Greg Mark

No. 94, 91
- Position: Defensive end

Personal information
- Born: July 7, 1967 (age 59) Cherry Hill, New Jersey, U.S.
- Listed height: 6 ft 3 in (1.91 m)
- Listed weight: 252 lb (114 kg)

Career information
- High school: Pennsauken (Pennsauken Township, New Jersey)
- College: Miami
- NFL draft: 1990: 3rd round, 79th overall pick

Career history

Playing
- New York Giants (1990)*; Philadelphia Eagles (1990); Miami Dolphins (1990); Los Angeles Raiders (1991)*; Cleveland Browns (1991)*;
- * Offseason or practice squad member only

Coaching
- Miami (FL) (1992) (GA); Utah State (1995) (DL); Miami (FL) (1996-2005) (DL);

Awards and highlights
- As player 2× National champion (1987, 1989); Consensus All-American (1989); As coach National champion (2001);

Career NFL statistics
- Games played: 6
- Stats at Pro Football Reference

= Greg Mark =

American football player and coach (born 1967)

Gregory S. Mark (born July 7, 1967) is an American former professional football player who was a defensive end and linebacker in the National Football League (NFL). He was selected by the New York Giants in the third round of the 1990 NFL draft. He played college football at Miami. Mark played in the NFL for the Philadelphia Eagles and Miami Dolphins. Mark was a defensive line coach for the Hurricanes from 1996 to 2005.

Born in Cherry Hill, New Jersey, Mark grew up in Merchantville and played football at Pennsauken High School.

==College career==
Mark played college football at the University of Miami for the Miami Hurricanes. Mark was one of the players in Jimmy Johnson's first recruiting class. From 1986 to 1989, Greg Mark anchored one of the most punishing defensive lines in University of Miami football history, as well as in college football. Mark's five-year career at Miami culminated with First-team All-America honors by Kodak and the Associated Press in 1989, as well as a semifinalist nod for the prestigious Lombardi Award. Mark was also selected to play in both the Hula Bowl in Hawaii and East/West Shrine Game in Palo Alto, CA. Mark was also an important part of two national championship teams at UM, in 1987 and 1989. He finished his career with an overall record of 55–5, 35 starts, 253 tackles, 95 quarterback pressures and 34.5 total sacks. His sack total currently ranks him 2nd on the all-time UM career sack list. Mark was a player on teams that went to 5 New Year's Day bowl 2 Sugar Bowl, 2 Orange Bowl and 1 Fiesta Bowl.

==Professional career==
Mark was selected by Bill Parcels of the New York Giants in the third round of the 1990 NFL draft with the 79th overall pick. While with the Giants he was moved to the interior line and asked to play a two gap nose guard.

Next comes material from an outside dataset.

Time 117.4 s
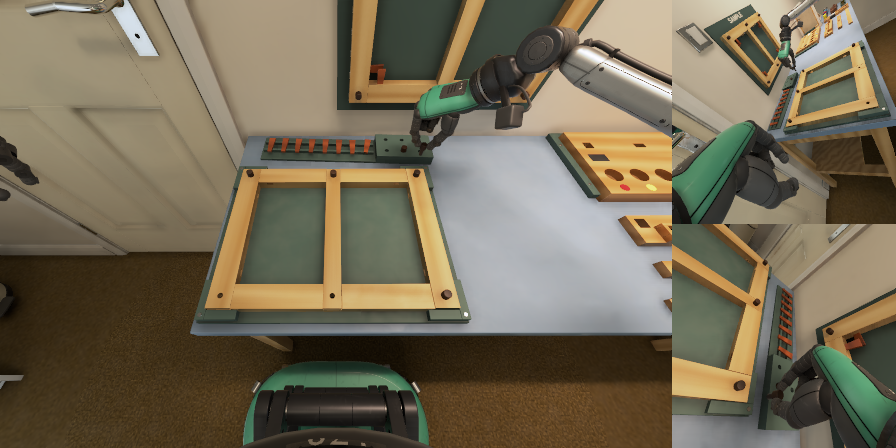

He was released by the Giants at the end of pre-season camp and quickly was signed by the Miami Dolphins. Don Shula, head coach of the Dolphins attempted to transform Mark into a middle linebacker once arriving into their Davie, FL facilities. Despite losing almost 40 lbs in a short time and playing a big role on special teams Mark was assigned to the waiver wire where he was intended to move to the Dolphins practice squad. Before clearing waivers Mark was picked up by the Philadelphia Eagles where he was moved back to his nature position of Defensive End. Mark appeared in six games for the Eagles and Miami Dolphins. While playing a road game against the Dallas Cowboys, Mark suffered a season ending shoulder injury. After attempting to finish the season with the injury he was assigned to the IR list and subsequently released. After off season shoulder surgery He later signed with the L.A. Raiders and finished with the Cleveland Browns. However, he never played a game for either the Raiders or Browns

==Coaching career==
After his playing career in the NFL, Mark returned to the Miami Hurricanes in 1992 as a graduate assistant. In 1995, he was hired by Utah State to be their defensive line coach. The next year, he returned to the Hurricanes to be their defensive line coach in 1996. He held the positions until he was fired at midseason in 2005. He was a coaching staff member of the 2001 National Championship team. His efforts in coaching resemble those as a player, when he oversaw a group in 2001 that was a vital part of the Hurricanes' drive to the National Championship. Greg Mark, the UM defensive linemen, spearheaded a defense that led the nation in scoring defense, pass efficiency defense and turnover margin while ranking in the top 10 nationally in five statistical categories. During Mark's coaching tenure at The U he was able to develop and guide players like Warren Sapp, Kenny Holmes, Kenard Lang, Dwayne "The Rock" Johnson, Vince Wilfork, Jerome McDougal, Jamaal Greene, William Joseph and Calais Campbell.